Friday, September 5, 2014

What are SQL Server Statistics?

Statistics store information about the distribution of data in your tables.  The optimizer uses this metadata to estimate the selectivity of a given statement, and create the optimal query plan.  To manage SQL Server efficiently, you really need a good understanding of the statistics.  In this post I will just provide some information that may help you to better understand, and manage your statistics

Statistics are automatically created on each of the index columns, when an index is created, and they are created automatically by the optimizer, when AUTO_CREATE_STATISTICS is enabled. Auto-created stats names include the column name and object ID in hexadecimal format, like this:     _WA_Sys_00000002_79FD19BE


Statistics can also be created manually, via the CREATE STATISTICS statement... though I, personally, have never had a need.  Generally speaking, the optimizer typically does quite fine. 

That's how they are created, but where are they stored? Statistics are stored in the sysindexes table.  We can also find additional information within the sys.stats and sys.indexes metadata views.  

By default, the statistics are updated automatically.  This occurs when 20% of the data in a table changes. It's important to know that this threshold can sometimes be a little high on the larger tables.  For this reason, it's not a bad idea to create a custom routine specific to the larger tables alone.  Or, even to just update the stats manually on those larger tables, on a periodic basis.  

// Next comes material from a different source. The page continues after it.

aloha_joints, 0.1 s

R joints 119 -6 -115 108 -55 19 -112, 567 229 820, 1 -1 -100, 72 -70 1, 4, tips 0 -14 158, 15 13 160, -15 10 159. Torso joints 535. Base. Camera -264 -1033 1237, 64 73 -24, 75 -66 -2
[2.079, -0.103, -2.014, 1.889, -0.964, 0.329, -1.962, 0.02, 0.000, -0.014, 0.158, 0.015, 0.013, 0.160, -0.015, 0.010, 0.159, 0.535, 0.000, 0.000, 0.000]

How do you know if your statistics are being updated?  Run this statement to see if AUTO UPDATE is enabled:

       EXEC sp_helpdb YourDBName

The status line in the result-set should include 'IsAutoUpdateStatistics'.  If it doesn't, your statistics are not being updated.... ouch.  You'll want to correct that with this next statement, but remember -- if stats haven't been updated for a while, this 1st run can be pretty timely, and invasive.  Be sure to do this after hours:

      USE YourDBName;
      -- Enable Auto Update of Statistics
      ALTER DATABASE YourDBName
      SET AUTO_UPDATE_STATISTICS ON;
      GO
      -- Update Statistics for whole database 
      EXEC sp_updatestats
      GO

So, how does SQL Server actually use the statistics?  The optimizer uses this metadata to estimate how many rows each operator in the query plan will operate on.  That estimation is used to calculate the cost of each operator, and identify the cheapest query plan for the statement you are running.  Outdated, inaccurate or missing statistics can dramatically impact this process.  If the optimizer cannot accurately estimate this cost, you are going to see substantial performance degradation.

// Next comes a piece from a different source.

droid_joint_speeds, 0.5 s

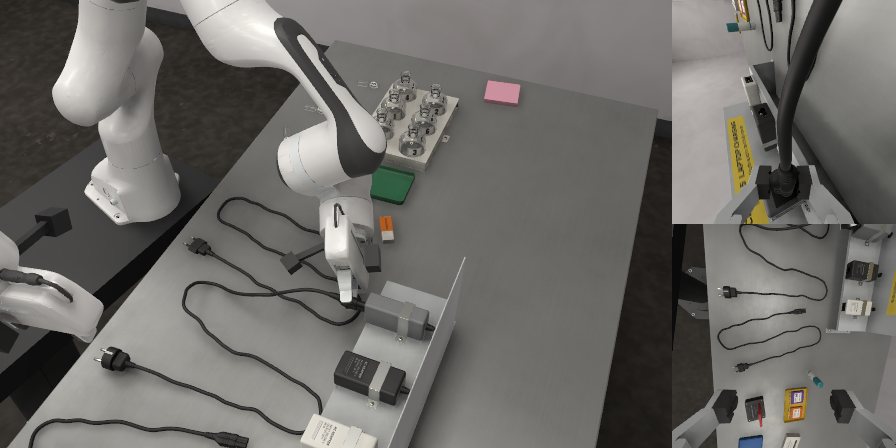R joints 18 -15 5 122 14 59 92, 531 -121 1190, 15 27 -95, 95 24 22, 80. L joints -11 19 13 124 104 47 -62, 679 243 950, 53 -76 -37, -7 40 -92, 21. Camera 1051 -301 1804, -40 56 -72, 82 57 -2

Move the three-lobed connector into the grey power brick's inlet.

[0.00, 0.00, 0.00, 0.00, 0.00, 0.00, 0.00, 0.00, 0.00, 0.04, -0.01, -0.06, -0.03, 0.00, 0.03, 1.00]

Performance not quite what it should be?  Well... when were your statistics last updated? Real easy to check:  

     SELECT 
          OBJECT_NAME(object_id) [Table],
          STATS_DATE(object_id, stats_id) [LastUpdated],
          name [Statistic]
     FROM 
         sys.stats
    WHERE 
         OBJECT_NAME(object_id) NOT LIKE 'sys%'
    ORDER BY 
         STATS_DATE(object_id, stats_id) DESC

    TIP:   Keep that one in your quick list. Somebody says 'why is it so slow?'.... start by 
             checking the stats.

Alright, so how do you read your stats?  I've listed several different methods below.  Run them on your system, take a look at your output.  This should help to better familiarize yourself with the statistics overall.  

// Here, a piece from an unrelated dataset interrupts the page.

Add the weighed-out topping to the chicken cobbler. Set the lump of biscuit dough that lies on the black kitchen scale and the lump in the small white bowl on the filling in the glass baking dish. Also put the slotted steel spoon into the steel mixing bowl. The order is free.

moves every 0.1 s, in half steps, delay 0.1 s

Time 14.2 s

     -- using sys.partitions and sys.indexes
     SELECT
     OBJECT_NAME(p.object_id) [Table],
             p.index_id [IndexID],
             i.name [Index],
             p.rows [#Rows]
      FROM
     sys.partitions p INNER JOIN sys.indexes i 
        ON p.object_id = i.object_id
                AND p.index_id = i.index_id
      WHERE   
      p.object_id = OBJECT_ID(N'Production.WorkOrder');

     -- using sys.dm_db_index_physical_stats
     SELECT  
       OBJECT_NAME(ips.object_id) [Table],
             ips.index_id [IndexID],
             i.name [Index],
             ips.record_count [#Rows]
     FROM
 sys.dm_db_index_physical_stats(DB_ID(N'AdventureWorks2012'),OBJECT_ID(N'Production.WorkOrder'),NULL,NULL,'DETAILED') ips JOIN sys.indexes i 
 ON ips.object_id = i.object_id
                  AND ips.index_id = i.index_id
     WHERE
    ips.index_level = 0;


     -- using sysindexes, sysobjects, sysusers, and information_schema.tables
     SELECT
         schemas.name [Schema],
         tbls.name [Table],
         i.name [Index],
         i.id [TableID],
         i.indid [IndexID],
         i.GroupID,
         i.rowmodctr [ModifiedRows],
          (SELECT MAX(rowcnt) 
           FROM sysindexes i2 
           WHERE i.id = i2.id
           AND i2.indid < 2) [RowCnt],
             CONVERT(DECIMAL(18,8),CONVERT(DECIMAL(18,8),i.rowmodctr) /
              CONVERT(DECIMAL(18,8),
(SELECT MAX(rowcnt) FROM sysindexes i2 WHERE i.id = i2.id AND i2.indid < 2) ) )      
           [ModifiedPct],
         stats_date( i.id, i.indid ) [LastStatsUpdate],
    'False' [Processed]
     FROM
          sysindexes i INNER JOIN sysobjects tbls
             ON i.id = tbls.id INNER JOIN sysusers schemas 
                 ON tbls.uid = schemas.uid INNER JOIN information_schema.tables tl
                    ON tbls.name = tl.table_name
                    AND schemas.name = tl.table_schema
                    AND tl.table_type = 'BASE TABLE'
     WHERE
          0 < i.indid 
         AND i.indid < 255
         AND table_schema <> 'sys'
         AND i.rowmodctr <> 0
AND (SELECT MAX(rowcnt) FROM sysindexes i2 WHERE i.id = i2.id AND i2.indid < 2) > 0


     -- using sys.stats and sys.dm_db_stats_properties
     SELECT 
          st.object_id [TableID],
          OBJECT_NAME(st.object_id) [Table],
          st.name [Index],
          STATS_DATE(st.object_id, st.stats_id) [LastUpdated],
          modification_counter [RowsModified]
     FROM
          sys.stats st CROSS APPLY sys.dm_db_stats_properties(st.object_id, st.stats_id) sp 
    WHERE
          STATS_DATE(st.object_id, st.stats_id) <= DATEADD(DAY,-1,GETDATE())
         AND modification_counter > 0
         AND OBJECTPROPERTY(st.object_id'IsUserTable' ) = 1


That's it for now.  It's pretty simple -- if your statistics are out of date, or missing, the optimizer is not able to make optimal query plan choices.  This will impede query performance.  In some cases very dramatically.  I have given you a lot of choices for viewing your statistics, and I have even sampled an actual statistic update.  I encourage you to take a look at Ola Hallengren's database maintenance solution, which includes a good piece for maintaining SQL Server statistics.   See here:   

       https://ola.hallengren.com/sql-server-index-and-statistics-maintenance.html

Another good reference is at Brent Ozar's site, the sp_Blitz script.  Among many other things, this procedure will tell you where your auto stats updates are disabled.  I encourage you to take a look at this page, but -- don't stop with the statistics.  You can use sp_Blitz to perform a very fast, yet hugely informative health check on your systems. Check it out.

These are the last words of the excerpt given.